CSB Chapter 6: “Scientific Computing”
Sections 6.2.3-6.2.5 (“Linear algebra”, “Integration”, and “Optimization”, respectively) are optional reading and won’t be discussed in class.
These resources are mostly from CSB 6.7 (“References and Reading”), with some additions and replacements:
For more NumPy, I would recommend the official NumPy tutorial over the one mentioned in the book.
For more Pandas, I would similarly look first at the tutorials on the Pandas website.
The “Python for Data Analysis” book recommended by CBS is available online through OSU’s library.
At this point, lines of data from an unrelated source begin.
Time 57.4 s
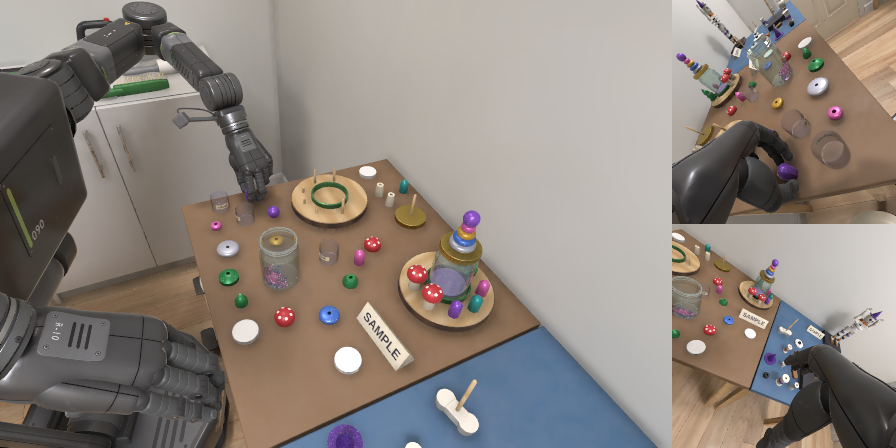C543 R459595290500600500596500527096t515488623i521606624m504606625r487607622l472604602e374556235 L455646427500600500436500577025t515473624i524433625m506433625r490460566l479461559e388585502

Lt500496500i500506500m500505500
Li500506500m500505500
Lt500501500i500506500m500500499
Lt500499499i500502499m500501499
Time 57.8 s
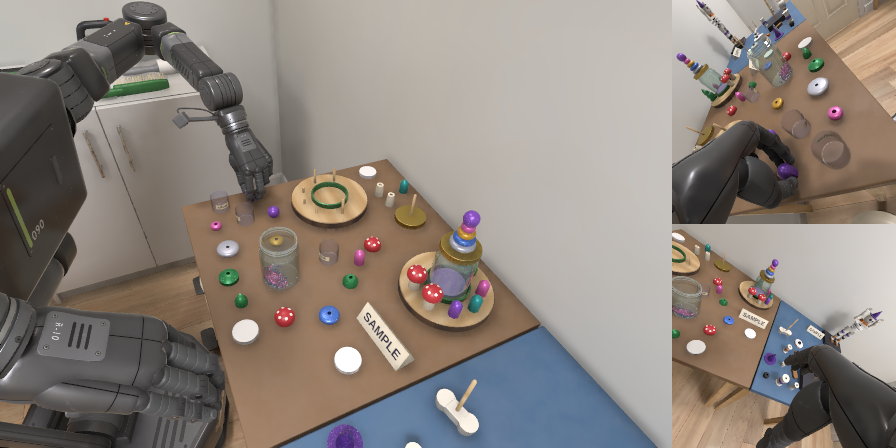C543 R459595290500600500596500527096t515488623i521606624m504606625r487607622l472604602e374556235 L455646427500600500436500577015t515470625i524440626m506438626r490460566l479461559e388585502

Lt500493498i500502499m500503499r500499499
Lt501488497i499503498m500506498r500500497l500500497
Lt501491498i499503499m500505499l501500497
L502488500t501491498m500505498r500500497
The book covers NumPy, Pandas, and plotting with Python, among other things.
A similar, excellent book is the “Python Data Science Handbook” by Jake VanderPlas, which is freely available online.
Perhaps the best place to start is this workshop tutorial by Peter Cock.
For more, the BioPython Tutorial and Cookbook has a comprehensive overview of BioPython functionality (HTML / PDF.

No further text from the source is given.